What do you expect from your social networking efforts? Are you trying to increase brand awareness? Improve customer relations? Generate sales? Serve customers? Attract prospects? Get leads? All of the above?
Expecting social media to do everything is one of the reasons people think that their strategy is failing. Social media can do it all, but you must pick one for your objective. While secondary benefits may happen, focusing on one increases the chances of success. Each of the objectives listed requires different tactics from the others. Choosing one and doing it well generates a return on investment that can be used to expand your reach. Choosing all dilutes your efforts and reduces your effectiveness.
If you haven't created your strategic plan, start with your objective and build from there. You can adapt as needed along the way. Beginning with a clearly defined objective and specific measuring guidelines allows you to recognize your success or fail quickly. Either way, you can move to the next level or objective without being overly invested in the process. In other words, you can increase your chances of success while minimizing your risk.

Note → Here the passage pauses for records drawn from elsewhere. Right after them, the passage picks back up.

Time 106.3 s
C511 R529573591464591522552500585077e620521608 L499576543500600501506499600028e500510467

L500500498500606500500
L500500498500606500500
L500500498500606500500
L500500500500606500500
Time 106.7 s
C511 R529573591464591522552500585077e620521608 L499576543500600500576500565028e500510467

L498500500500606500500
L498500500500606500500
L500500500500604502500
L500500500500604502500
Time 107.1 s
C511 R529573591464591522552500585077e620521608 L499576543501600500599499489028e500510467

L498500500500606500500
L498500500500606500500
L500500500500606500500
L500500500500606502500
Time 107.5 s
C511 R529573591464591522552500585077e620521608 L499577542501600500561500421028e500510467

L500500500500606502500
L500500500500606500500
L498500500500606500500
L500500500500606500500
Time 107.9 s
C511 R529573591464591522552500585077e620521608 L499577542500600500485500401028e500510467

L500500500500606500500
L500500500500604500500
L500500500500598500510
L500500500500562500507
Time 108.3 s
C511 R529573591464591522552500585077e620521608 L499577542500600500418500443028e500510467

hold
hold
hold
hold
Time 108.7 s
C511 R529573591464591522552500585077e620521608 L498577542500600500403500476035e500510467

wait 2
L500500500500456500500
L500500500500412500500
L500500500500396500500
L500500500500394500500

If you have a strategic plan in place that is trying to cover all of the bases, look to your community for guidance. Are they moving from your social media activity into the buying cycle? Focus on sales or leads as appropriate. Are they chatting about your business with their friends? Encourage them to continue by emphasizing brand awareness. Do they ask product related questions? Customer service is your sweet spot. If they are doing it all, you may need to expand your social media marketing and customer care team to insure that it continues
Social media decisions are easier when objectives and expectations are aligned.
Before you tweet a message, write a blog post, or chime in on the latest drama, run it past this litmus test:
- Does it move us closer to the objective? If so, how?

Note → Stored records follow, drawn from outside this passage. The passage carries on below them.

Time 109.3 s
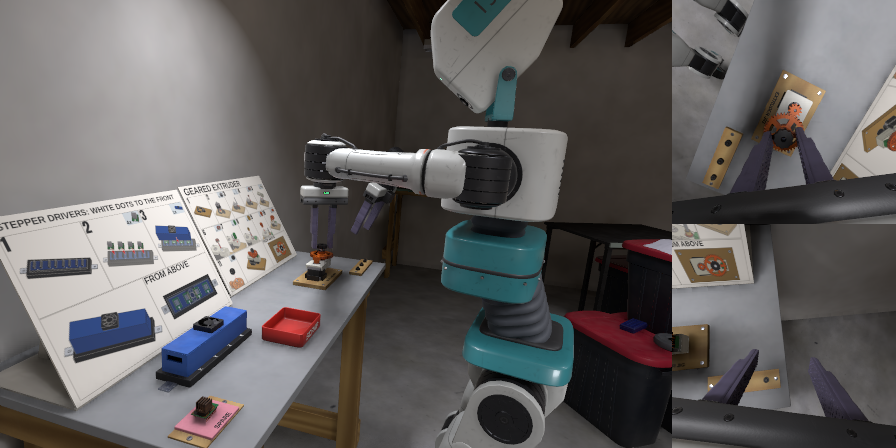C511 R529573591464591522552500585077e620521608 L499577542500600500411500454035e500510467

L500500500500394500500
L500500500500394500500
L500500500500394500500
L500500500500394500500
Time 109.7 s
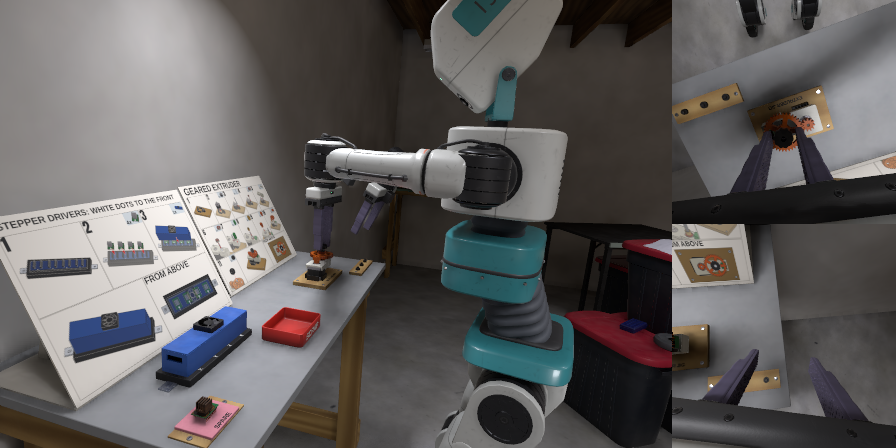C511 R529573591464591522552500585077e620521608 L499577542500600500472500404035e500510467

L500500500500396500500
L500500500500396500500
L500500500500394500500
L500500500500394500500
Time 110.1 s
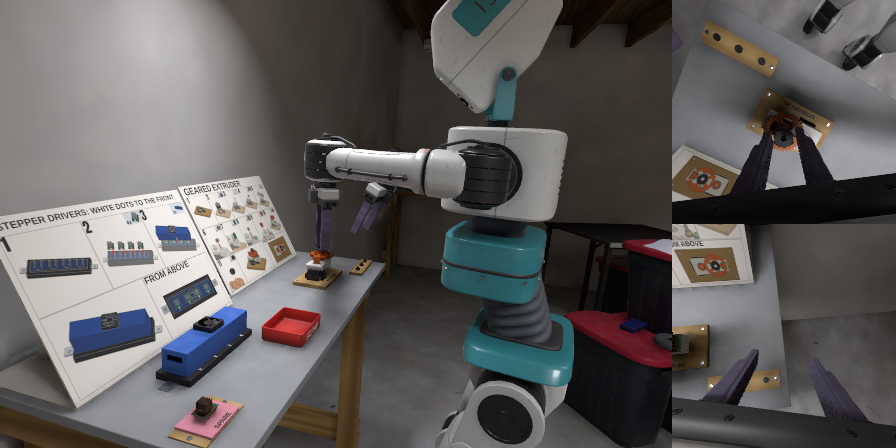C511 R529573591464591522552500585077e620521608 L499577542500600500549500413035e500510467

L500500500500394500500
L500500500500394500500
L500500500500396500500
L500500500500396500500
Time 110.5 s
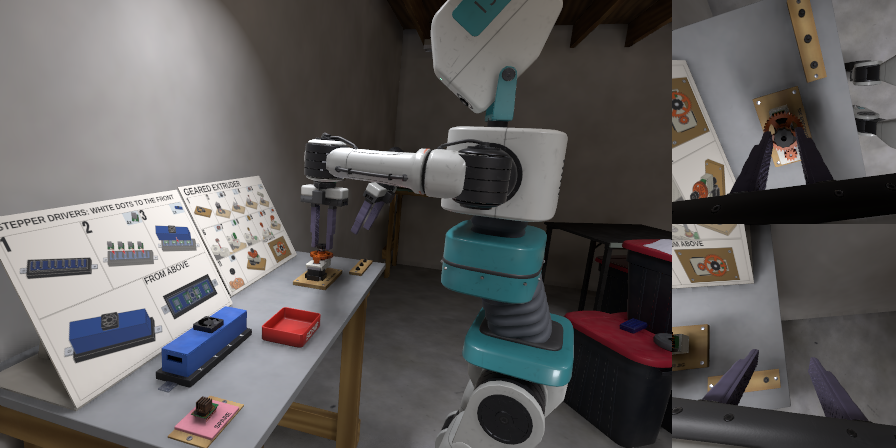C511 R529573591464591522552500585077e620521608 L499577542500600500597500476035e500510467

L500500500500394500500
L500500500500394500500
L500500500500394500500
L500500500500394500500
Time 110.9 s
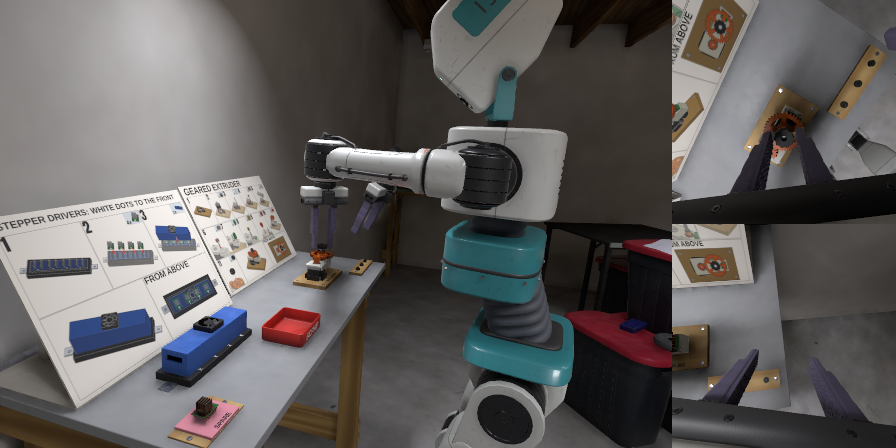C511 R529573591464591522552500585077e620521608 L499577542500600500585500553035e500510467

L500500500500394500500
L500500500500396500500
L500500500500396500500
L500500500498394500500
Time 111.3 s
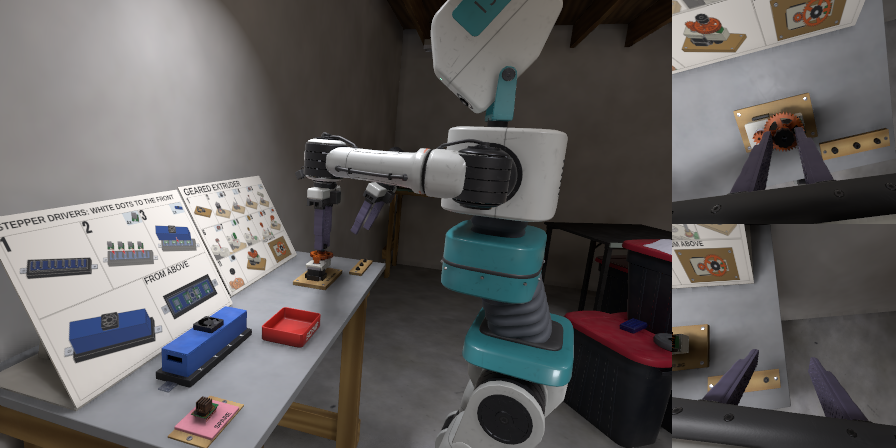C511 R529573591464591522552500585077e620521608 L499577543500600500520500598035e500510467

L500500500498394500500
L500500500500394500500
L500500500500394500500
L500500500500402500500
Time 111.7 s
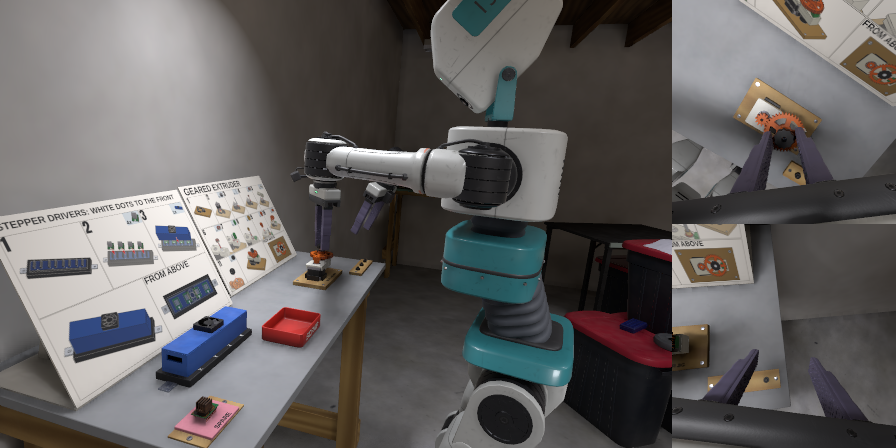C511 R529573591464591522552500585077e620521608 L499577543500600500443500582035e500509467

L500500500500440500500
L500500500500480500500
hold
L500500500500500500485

- What is the next step we want our community members to take? Is it clearly defined?
- What is the best case scenario?
- What is the worst case scenario?
If your activity moves you toward the objective, has a clearly defined next step, and minimal risk, do it. If not, don't. It's that easy.
There's an added bonus to clearly defined objectives. Everyone in your organization can be on your marketing team. The danger in using people outside the marketing circle to expand your reach is that they may send the wrong message. The risk is significantly reduced when they know what is expected and how to deliver.